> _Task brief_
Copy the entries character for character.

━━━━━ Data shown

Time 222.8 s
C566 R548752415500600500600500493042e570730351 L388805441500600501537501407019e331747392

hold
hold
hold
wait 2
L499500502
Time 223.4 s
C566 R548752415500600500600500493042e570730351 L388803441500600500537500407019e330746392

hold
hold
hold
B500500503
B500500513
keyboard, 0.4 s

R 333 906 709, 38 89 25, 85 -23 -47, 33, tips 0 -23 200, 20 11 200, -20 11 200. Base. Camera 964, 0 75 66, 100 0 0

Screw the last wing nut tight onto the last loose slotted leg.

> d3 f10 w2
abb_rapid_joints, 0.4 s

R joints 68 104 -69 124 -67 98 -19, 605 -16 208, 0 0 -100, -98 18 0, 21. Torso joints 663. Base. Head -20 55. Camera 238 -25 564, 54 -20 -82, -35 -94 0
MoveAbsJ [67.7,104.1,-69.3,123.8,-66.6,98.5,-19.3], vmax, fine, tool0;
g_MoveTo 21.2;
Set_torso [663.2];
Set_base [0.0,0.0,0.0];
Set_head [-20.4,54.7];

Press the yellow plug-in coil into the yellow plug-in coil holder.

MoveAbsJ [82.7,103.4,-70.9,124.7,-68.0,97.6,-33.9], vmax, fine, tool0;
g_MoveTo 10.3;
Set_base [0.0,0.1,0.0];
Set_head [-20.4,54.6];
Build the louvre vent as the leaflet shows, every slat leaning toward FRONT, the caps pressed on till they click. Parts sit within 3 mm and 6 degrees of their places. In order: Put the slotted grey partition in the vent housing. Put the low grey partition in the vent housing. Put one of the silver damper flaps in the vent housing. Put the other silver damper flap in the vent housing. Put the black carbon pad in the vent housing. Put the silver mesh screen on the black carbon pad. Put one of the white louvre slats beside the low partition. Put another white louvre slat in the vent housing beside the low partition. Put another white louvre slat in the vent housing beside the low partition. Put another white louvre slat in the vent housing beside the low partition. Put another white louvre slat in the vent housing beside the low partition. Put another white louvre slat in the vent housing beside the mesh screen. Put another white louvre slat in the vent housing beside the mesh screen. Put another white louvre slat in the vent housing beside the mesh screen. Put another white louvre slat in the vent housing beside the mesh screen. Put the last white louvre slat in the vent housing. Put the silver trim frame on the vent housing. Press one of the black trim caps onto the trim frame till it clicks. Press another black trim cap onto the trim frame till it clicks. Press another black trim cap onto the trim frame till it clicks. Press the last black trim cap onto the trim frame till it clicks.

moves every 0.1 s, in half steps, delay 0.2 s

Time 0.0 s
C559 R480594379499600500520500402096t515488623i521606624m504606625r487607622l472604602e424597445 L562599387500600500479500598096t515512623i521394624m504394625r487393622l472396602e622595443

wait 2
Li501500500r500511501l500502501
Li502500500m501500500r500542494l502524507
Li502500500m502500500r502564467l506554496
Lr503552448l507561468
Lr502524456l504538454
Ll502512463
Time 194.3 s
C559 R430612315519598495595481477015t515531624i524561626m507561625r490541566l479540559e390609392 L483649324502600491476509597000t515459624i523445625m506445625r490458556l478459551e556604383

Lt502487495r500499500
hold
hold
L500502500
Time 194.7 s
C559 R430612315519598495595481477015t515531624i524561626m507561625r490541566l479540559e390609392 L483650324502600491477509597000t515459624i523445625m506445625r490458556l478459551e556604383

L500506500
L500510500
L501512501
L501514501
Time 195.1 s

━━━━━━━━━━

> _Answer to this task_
Time 222.8 s
C566 R548752415500600500600500493042e570730351 L388805441500600501537501407019e331747392

hold
hold
hold
wait 2
L499500502
Time 223.4 s
C566 R548752415500600500600500493042e570730351 L388803441500600500537500407019e330746392

hold
hold
hold
B500500503
B500500513
keyboard, 0.4 s

R 333 906 709, 38 89 25, 85 -23 -47, 33, tips 0 -23 200, 20 11 200, -20 11 200. Base. Camera 964, 0 75 66, 100 0 0

Screw the last wing nut tight onto the last loose slotted leg.

> d3 f10 w2
abb_rapid_joints, 0.4 s

R joints 68 104 -69 124 -67 98 -19, 605 -16 208, 0 0 -100, -98 18 0, 21. Torso joints 663. Base. Head -20 55. Camera 238 -25 564, 54 -20 -82, -35 -94 0
MoveAbsJ [67.7,104.1,-69.3,123.8,-66.6,98.5,-19.3], vmax, fine, tool0;
g_MoveTo 21.2;
Set_torso [663.2];
Set_base [0.0,0.0,0.0];
Set_head [-20.4,54.7];

Press the yellow plug-in coil into the yellow plug-in coil holder.

MoveAbsJ [82.7,103.4,-70.9,124.7,-68.0,97.6,-33.9], vmax, fine, tool0;
g_MoveTo 10.3;
Set_base [0.0,0.1,0.0];
Set_head [-20.4,54.6];
Build the louvre vent as the leaflet shows, every slat leaning toward FRONT, the caps pressed on till they click. Parts sit within 3 mm and 6 degrees of their places. In order: Put the slotted grey partition in the vent housing. Put the low grey partition in the vent housing. Put one of the silver damper flaps in the vent housing. Put the other silver damper flap in the vent housing. Put the black carbon pad in the vent housing. Put the silver mesh screen on the black carbon pad. Put one of the white louvre slats beside the low partition. Put another white louvre slat in the vent housing beside the low partition. Put another white louvre slat in the vent housing beside the low partition. Put another white louvre slat in the vent housing beside the low partition. Put another white louvre slat in the vent housing beside the low partition. Put another white louvre slat in the vent housing beside the mesh screen. Put another white louvre slat in the vent housing beside the mesh screen. Put another white louvre slat in the vent housing beside the mesh screen. Put another white louvre slat in the vent housing beside the mesh screen. Put the last white louvre slat in the vent housing. Put the silver trim frame on the vent housing. Press one of the black trim caps onto the trim frame till it clicks. Press another black trim cap onto the trim frame till it clicks. Press another black trim cap onto the trim frame till it clicks. Press the last black trim cap onto the trim frame till it clicks.

moves every 0.1 s, in half steps, delay 0.2 s

Time 0.0 s
C559 R480594379499600500520500402096t515488623i521606624m504606625r487607622l472604602e424597445 L562599387500600500479500598096t515512623i521394624m504394625r487393622l472396602e622595443

wait 2
Li501500500r500511501l500502501
Li502500500m501500500r500542494l502524507
Li502500500m502500500r502564467l506554496
Lr503552448l507561468
Lr502524456l504538454
Ll502512463
Time 194.3 s
C559 R430612315519598495595481477015t515531624i524561626m507561625r490541566l479540559e390609392 L483649324502600491476509597000t515459624i523445625m506445625r490458556l478459551e556604383

Lt502487495r500499500
hold
hold
L500502500
Time 194.7 s
C559 R430612315519598495595481477015t515531624i524561626m507561625r490541566l479540559e390609392 L483650324502600491477509597000t515459624i523445625m506445625r490458556l478459551e556604383

L500506500
L500510500
L501512501
L501514501
Time 195.1 s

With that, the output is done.